裴述的小姑姑要參加a市市長的競選,這在原主的記憶里并不是什么秘密。她去兼職家教的那家家境殷實,只從身價來看,似乎并不能夠擠得上頂級名流圈,但男主人是從政的。
原主在那邊經常一兼職就是一整個下午,男主人的應酬多,晚上回家時常醉醺醺,有的人醉后話多。所以有時候原主能聽到一些秘聞。
不過原主通常不會把這些秘聞往心里放,她守口如瓶,不然敢讓那家人知道自己都聽見了什么,不過也因此錯過了可以稍加利用的機會。
而機會都是稍縱即逝。
就像是此時此刻,裴述的道歉,都意味著他在她面前溫順的彎下了他高貴的頭顱。
但凡被大家知道她只是一個普通人,今天她這一摔,都能讓她全家死無葬身之地。
“藥水留著自己用吧。”宋杳落座,眼睛看了會兒裴述被試卷劃傷的脖頸,,抬起雙手環臂狀漠然以對,“要上課了,裴同學。”
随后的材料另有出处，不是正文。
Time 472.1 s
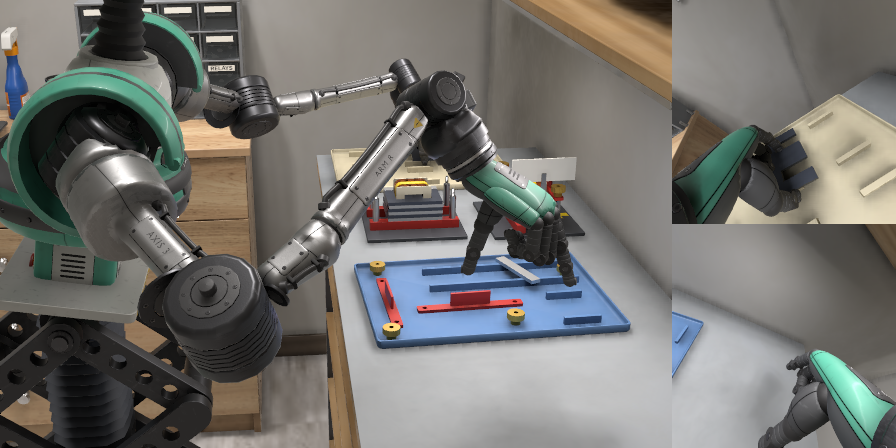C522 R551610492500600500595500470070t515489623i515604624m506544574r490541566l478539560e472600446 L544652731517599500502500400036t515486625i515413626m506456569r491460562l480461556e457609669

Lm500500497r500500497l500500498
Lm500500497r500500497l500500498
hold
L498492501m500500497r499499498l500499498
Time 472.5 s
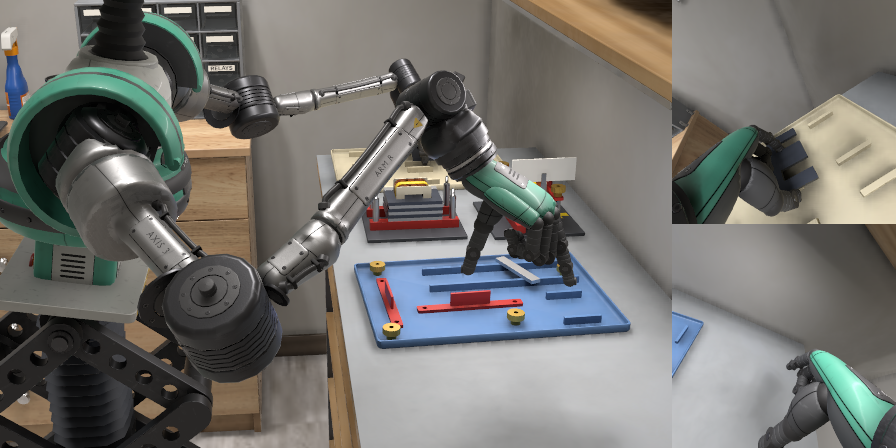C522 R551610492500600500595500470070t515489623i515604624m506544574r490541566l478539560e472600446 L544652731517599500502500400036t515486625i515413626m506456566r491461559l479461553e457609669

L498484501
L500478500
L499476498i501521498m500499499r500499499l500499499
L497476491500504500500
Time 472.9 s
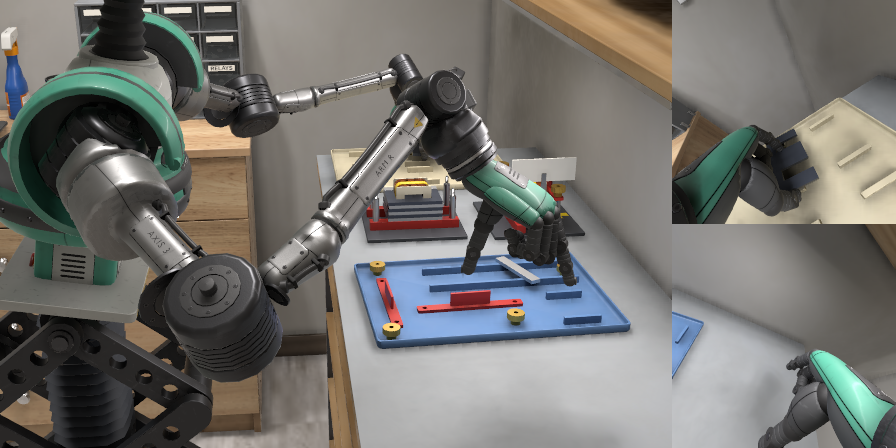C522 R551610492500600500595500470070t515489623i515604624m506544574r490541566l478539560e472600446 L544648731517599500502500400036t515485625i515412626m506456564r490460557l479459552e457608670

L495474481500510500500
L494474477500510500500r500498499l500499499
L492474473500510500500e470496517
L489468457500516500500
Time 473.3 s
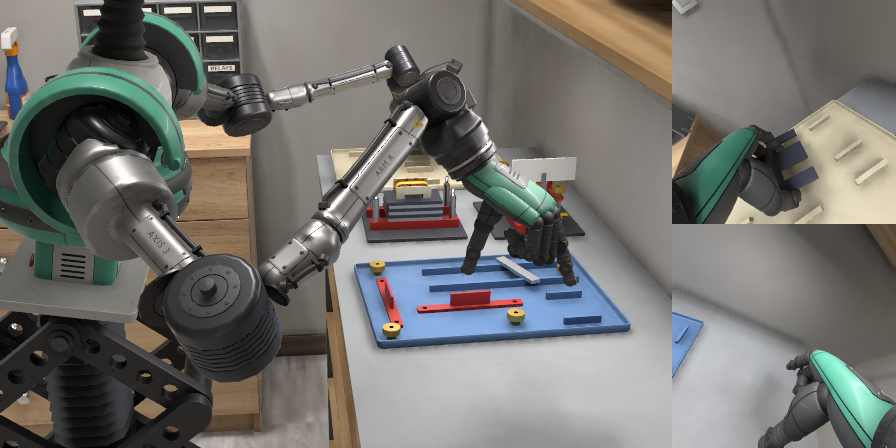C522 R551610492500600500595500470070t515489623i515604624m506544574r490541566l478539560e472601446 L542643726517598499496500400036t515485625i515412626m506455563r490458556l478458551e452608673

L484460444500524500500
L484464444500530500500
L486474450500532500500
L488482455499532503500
到底不是真的十分有底氣,宋杳面上毫無瑕疵,可實際上她的小腿已經冷硬到沒知覺了,坐下之后她才稍微松了口氣,她能感覺到自己的小腿肚在微微顫抖。
說不上來是因為恐懼更多還是興奮更多。
害怕,是人不可避免的情緒反應。
宋杳不反感它,甚至感謝它,因為它總能催動她加快速度變強。
裴述已經是十分惱怒,但他一向喜怒不形于色,所以面上倒是看不出什么。脖頸受傷,他活這么大這是頭一次,以往哪有什么人敢出手傷害他連瞪一眼都不敢,別說砸他了,可他不能當場發作,小姑姑競選當即,如果出什么差錯,他就是全家的罪人。
損害家族利益沒人會這么做。
因此不管此刻宋杳的威脅是真是假,他都不能冒險。
“打擾了。”裴述從善如流的起身,望著宋杳不悅的模樣十分誠懇,“改日一定登門拜訪道歉。”
宋杳瞥視他一眼,沒有說話,一副懶得表態的模樣。
直到出了教室的門,裴述才微微嘶了一聲,抬手摸了一下自己的脖頸,拿下來一看,指腹上沾染了淺淺的紅色。痛感不強,大約只是劃破了一層皮罷了。
這藥水還真的是給他自己用的
裴述偏頭看了一眼教室的門,唇線繃直了幾分。
他從沒見過囂張到他腦袋上的女生,可能是對方對他視線的不悅才出手攻擊他,但她的反應令他惱怒的同時,心窩也泛起陣陣癢意。
腦海中不由自主的想起她的那只手。
漂亮的手千千萬,但受傷之后如同殘缺的脆弱紅百合的少之又少。
剛才出言提醒宋杳裴述不好惹的那個女生,見她三言兩語就讓裴述給她道歉,心里比較了一番,似乎這位同班同學更不好惹一些。
她現在只恨自己當時多嘴,憋了好一陣子。
前桌磨磨蹭蹭了好久,轉過身在宋杳的課桌上放了一瓶沒拆封的酸奶。白杳的視線落在那瓶酸奶上,又看向那個女生。
她把酸奶推過來,朝宋杳笑了笑,不知道該說什么。
宋杳盯著酸奶看了一陣子,突兀的蹙眉,眉眼間頓時露出一股嫌棄。
她冷淡的瞪了她一眼,“拿走。”
女生連忙重新抱回手里,連連點頭說好。
她心想這是自己能喝得起的最貴的酸奶了,要四十五塊錢一盒呢,沒想到這位大小姐根本看不上,她的嫌棄不是嫌棄她的酸奶廉價,而是那種沒聽過品牌的嫌棄和不放心。